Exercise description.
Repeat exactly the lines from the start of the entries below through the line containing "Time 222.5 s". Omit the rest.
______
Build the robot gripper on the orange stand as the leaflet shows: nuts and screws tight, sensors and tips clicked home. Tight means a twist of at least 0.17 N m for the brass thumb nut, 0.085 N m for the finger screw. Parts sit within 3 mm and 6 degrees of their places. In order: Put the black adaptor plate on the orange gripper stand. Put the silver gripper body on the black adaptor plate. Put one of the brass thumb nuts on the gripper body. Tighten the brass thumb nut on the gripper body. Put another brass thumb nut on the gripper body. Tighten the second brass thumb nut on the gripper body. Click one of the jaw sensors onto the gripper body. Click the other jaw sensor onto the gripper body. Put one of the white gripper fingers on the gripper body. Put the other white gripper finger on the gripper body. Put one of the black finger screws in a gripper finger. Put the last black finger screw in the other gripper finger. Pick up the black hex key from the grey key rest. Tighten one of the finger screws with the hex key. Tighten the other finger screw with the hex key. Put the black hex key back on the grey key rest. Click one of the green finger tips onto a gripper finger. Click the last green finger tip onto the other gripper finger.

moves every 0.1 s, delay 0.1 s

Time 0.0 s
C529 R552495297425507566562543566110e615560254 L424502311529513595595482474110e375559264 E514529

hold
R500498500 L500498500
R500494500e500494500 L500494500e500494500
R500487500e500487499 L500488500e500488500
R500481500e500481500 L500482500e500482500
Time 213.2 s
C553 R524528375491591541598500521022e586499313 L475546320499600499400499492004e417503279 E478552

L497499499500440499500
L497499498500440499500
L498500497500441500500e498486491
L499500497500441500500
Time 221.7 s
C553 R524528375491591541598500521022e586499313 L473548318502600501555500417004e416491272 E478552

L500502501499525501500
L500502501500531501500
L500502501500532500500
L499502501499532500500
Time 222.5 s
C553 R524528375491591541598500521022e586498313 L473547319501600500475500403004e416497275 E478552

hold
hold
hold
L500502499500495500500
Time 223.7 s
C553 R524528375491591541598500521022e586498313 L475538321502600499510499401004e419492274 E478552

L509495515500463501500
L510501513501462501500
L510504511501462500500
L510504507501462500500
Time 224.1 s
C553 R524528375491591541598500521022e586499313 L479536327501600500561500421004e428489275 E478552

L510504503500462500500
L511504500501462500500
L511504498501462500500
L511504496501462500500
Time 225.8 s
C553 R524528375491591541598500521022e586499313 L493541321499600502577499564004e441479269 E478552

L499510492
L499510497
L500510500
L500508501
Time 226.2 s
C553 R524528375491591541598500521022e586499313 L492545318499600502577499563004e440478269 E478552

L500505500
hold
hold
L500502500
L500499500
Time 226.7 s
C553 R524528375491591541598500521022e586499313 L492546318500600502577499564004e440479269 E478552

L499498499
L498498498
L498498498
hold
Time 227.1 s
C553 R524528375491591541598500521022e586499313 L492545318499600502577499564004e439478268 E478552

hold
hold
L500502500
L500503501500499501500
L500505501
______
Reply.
Build the robot gripper on the orange stand as the leaflet shows: nuts and screws tight, sensors and tips clicked home. Tight means a twist of at least 0.17 N m for the brass thumb nut, 0.085 N m for the finger screw. Parts sit within 3 mm and 6 degrees of their places. In order: Put the black adaptor plate on the orange gripper stand. Put the silver gripper body on the black adaptor plate. Put one of the brass thumb nuts on the gripper body. Tighten the brass thumb nut on the gripper body. Put another brass thumb nut on the gripper body. Tighten the second brass thumb nut on the gripper body. Click one of the jaw sensors onto the gripper body. Click the other jaw sensor onto the gripper body. Put one of the white gripper fingers on the gripper body. Put the other white gripper finger on the gripper body. Put one of the black finger screws in a gripper finger. Put the last black finger screw in the other gripper finger. Pick up the black hex key from the grey key rest. Tighten one of the finger screws with the hex key. Tighten the other finger screw with the hex key. Put the black hex key back on the grey key rest. Click one of the green finger tips onto a gripper finger. Click the last green finger tip onto the other gripper finger.

moves every 0.1 s, delay 0.1 s

Time 0.0 s
C529 R552495297425507566562543566110e615560254 L424502311529513595595482474110e375559264 E514529

hold
R500498500 L500498500
R500494500e500494500 L500494500e500494500
R500487500e500487499 L500488500e500488500
R500481500e500481500 L500482500e500482500
Time 213.2 s
C553 R524528375491591541598500521022e586499313 L475546320499600499400499492004e417503279 E478552

L497499499500440499500
L497499498500440499500
L498500497500441500500e498486491
L499500497500441500500
Time 221.7 s
C553 R524528375491591541598500521022e586499313 L473548318502600501555500417004e416491272 E478552

L500502501499525501500
L500502501500531501500
L500502501500532500500
L499502501499532500500
Time 222.5 s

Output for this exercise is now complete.